Também entramos em contato com um terceiro usuário, que aparece numa captura de tela disseminada através de uma das publicações. No entanto, também não tivemos quaisquer respostas.

A Origem da Foto Utilizada no “Meme”

Embora meramente ilustrativa, a imagem de Jurema Wernerck aparentando falar num congresso ou coletiva aumenta a impressão do leitor, que ela realmente tivesse dito isso. No entanto, a imagem utilizada é bem antiga.

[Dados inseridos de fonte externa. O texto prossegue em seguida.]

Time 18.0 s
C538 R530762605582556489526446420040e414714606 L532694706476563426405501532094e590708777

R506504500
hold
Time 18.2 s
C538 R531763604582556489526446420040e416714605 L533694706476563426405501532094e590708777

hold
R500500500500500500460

A checagem do “Coletivo Bereia” apontou que a imagem apareceu no site “MercoPress” em dezembro de 2017. Contudo há dois problemas aqui. O primeiro é que o artigo no site “MercoPress” é datado de maio de 2017. O segundo é que essa imagem é ainda mais antiga, visto que ela já aparecia em março daquele ano no próprio site da Anistia Internacional no Brasil.

A foto já aparecia em março de 2017 no próprio site da Anistia Internacional no Brasil

A Omissão de um Trecho Significativo da Entrevista Realizada Pelo Coletivo Bereia

Errar é humano e checadores também são passíveis de erros, mas há um detalhe muito “peculiar” em toda essa história. No dia 25 de outubro de 2020, entramos novamente em contato com a Anistia Internacional no Brasil. Queríamos simplesmente uma nota para acrescentar no artigo que escreveríamos sobre esse caso. Normal, procedimento padrão.

Entretanto, como resposta, a assessoria de imprensa nos enviou a entrevista completa entre Jurema Werneck e o Coletivo Bereia. E foi aí que notamos algo “peculiar”: a omissão de pontos extremamente relevantes sobre essa história.

Ao ser inicialmente questionada se tinha ou não dado essa declaração eis o que Jurema respondeu:

Pois é. Eu também não identifiquei. Mas tenho falado que a polícia não deve atirar a esmo, produzindo mais riscos e mortes. E há anos a Anistia Internacional tem defendido uma política de segurança baseada em inteligência, com investimentos em prevenção e investigações e que promova treinamento constante das forças de segurança para evitar que mais mortes ocorram. E que os agentes do Estado sigam os protocolos previstos nas leis internacionais de respeito aos direitos humanos. Acho que a questão importante é essa e a sociedade civil e as autoridades públicas precisam unidas defenderem a proteção de todos e todas.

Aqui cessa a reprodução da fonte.